The tragic death of Kirsty MacColl would fit this depressing thread, although it's perhaps more tragic than bizarre: Kirsty MacColl Death by Boat Propeller How about Johnny Ace's death either by a game of Russian Roulette or by waving his gun around and pointing it at himself, pulling the trigger, saying "It's okay, gun's not loaded, see?": https://americanbluesnews.blogspot.com/2010/08/true-story-of-death-of-johnny-ace-by.html
Kevin Gilbert. It was not unheard of, but certainly quite unusual. Erotic asphyxiation - Wikipedia Dan
Florida folk legend Gamble Rogers also drowned attempting to rescue a man off a Florida beach in 1991,but sadly they both lost their lives.
First page, and I am struck by how few seem to be able to distinguish between bizarre, tragic and mundane.
R & B singer Tommy Tucker was working on his hardwood floors in 1982 when he was supposedly killed by carbon chloride fumes.
Similar to the Jeff Porcaro “bug spray” story, in the early/mid 90’s my band shared a practice space with a band that had just gotten signed to a big major label deal in the alt-rock feeding frenzy. Their debut record had been out for a few weeks and they were waiting to go one their first big national tour when the singer died of “an undiagnosed heart condition”. At least that’s what they told the press (and his family). His heart condition was actually a crack habit, the evidence was all over that studio. No names for obvious reasons.
Surely the way for a dedicated musician to go. On stage. Nashville singer-songwriter David Olney has died while performing on stage after he apologised to the crowd and closed his eyes. The 71-year-old Nashville artist suffered an apparent heart attack during the performance Bruce Hampton may be the only person to have died at his own wake. The guitarist/singer/bandleader collapsed on stage of Atlanta’s Fox Theater on Monday, May 1, at the climax of Hampton70, a birthday celebration featuring dozens of his acolytes, including members of the Allman Brothers Band, the Rolling Stones, Phish, Widespread Panic, REM, Blues Traveler and Widespread Panic. The sold out show concluded with over 30 musicians on stage smiling broadly as Hampton led them through Bobby Bland’s “Turn On Your Lovelight.” He pointed to 14-year-old Brandon Niederauer to solo, then went to one knee and collapsed. The band, thinking it was a theatrical end to a celebratory night, kept playing for several minutes before they stopped and EMTs rushed on stage to try and revive Hampton.

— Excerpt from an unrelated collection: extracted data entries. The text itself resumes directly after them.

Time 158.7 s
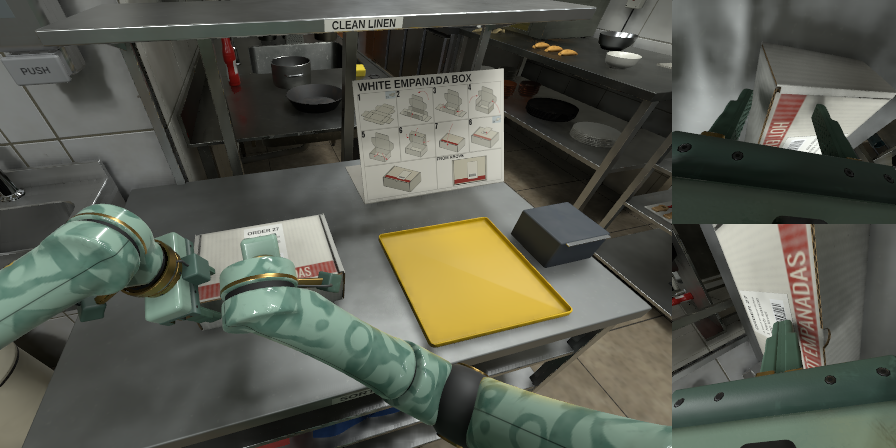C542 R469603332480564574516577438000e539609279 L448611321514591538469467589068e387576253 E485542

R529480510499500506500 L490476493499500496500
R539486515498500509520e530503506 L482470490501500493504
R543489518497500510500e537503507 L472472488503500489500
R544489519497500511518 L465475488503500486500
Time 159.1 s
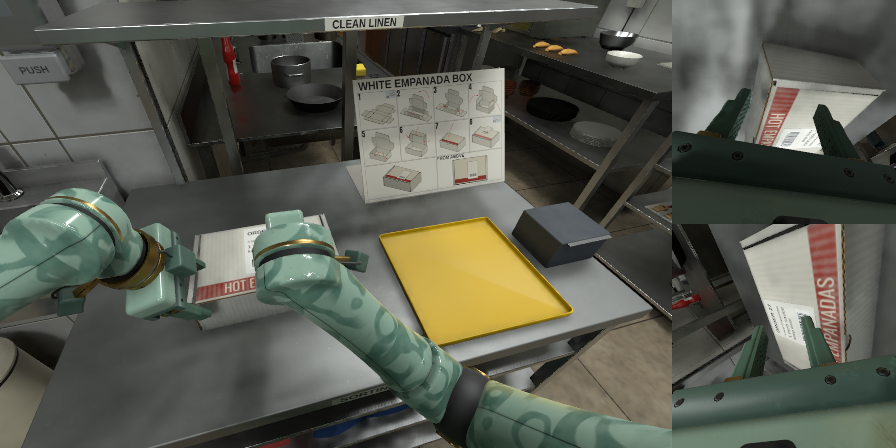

The fact that he died in a car accident after writing a well-known song about driving a car is coincidental, but not ironic. If he’d written a song about what a careful and safe driver he was, and then he died in a car accident, that would be ironic.
Billy Dolls one of the original members of the New York Dolls passed out at a party in London after a copious amount of drugs, worried he was about to die they put him in a cold bath and poured a lot of coffee down his throat which he asphyxiated on and died.
He did indeed contract necrotizing fasciitis but he recovered, only to die of plain old alcohol-induced liver failure soon after.
In 2003, up-and-coming teen rocker Shelby Starner died of complications from bulimia -- at age 19. At 15, she'd had a minor AOR hit with "Don't Let Them." She was also featured alongside fellow teenage newcomer Britney Spears in a Spin magazine article when both of them released debut CDs in early 1999. According to various sources, hers was the first death officially documented as being from bulimia in the state of Pennsylvania.
Mia Zapata, the lead singer the Seattle punk band the Gits, was beaten, raped, and strangled in summer 1993 while walking home late at night. When her body was found, she had no I.D. on her. She was only identified by the medical examiner because he'd gone to her gigs and knew who she was. Her killer was not found until ten years later, when his DNA turned up as a match in a national registry...after he'd been arrested for domestic abuse.
OK, here is one more because deaths come in threes, as they say: In Nov. 2000, Loverboy bassist Scott Smith went sailing off the San Francisco coast when he was swept overboard by a gigantic wave. His body was never found, despite searches by the Coast Guard. His death is listed as "missing presumed dead, lost at sea."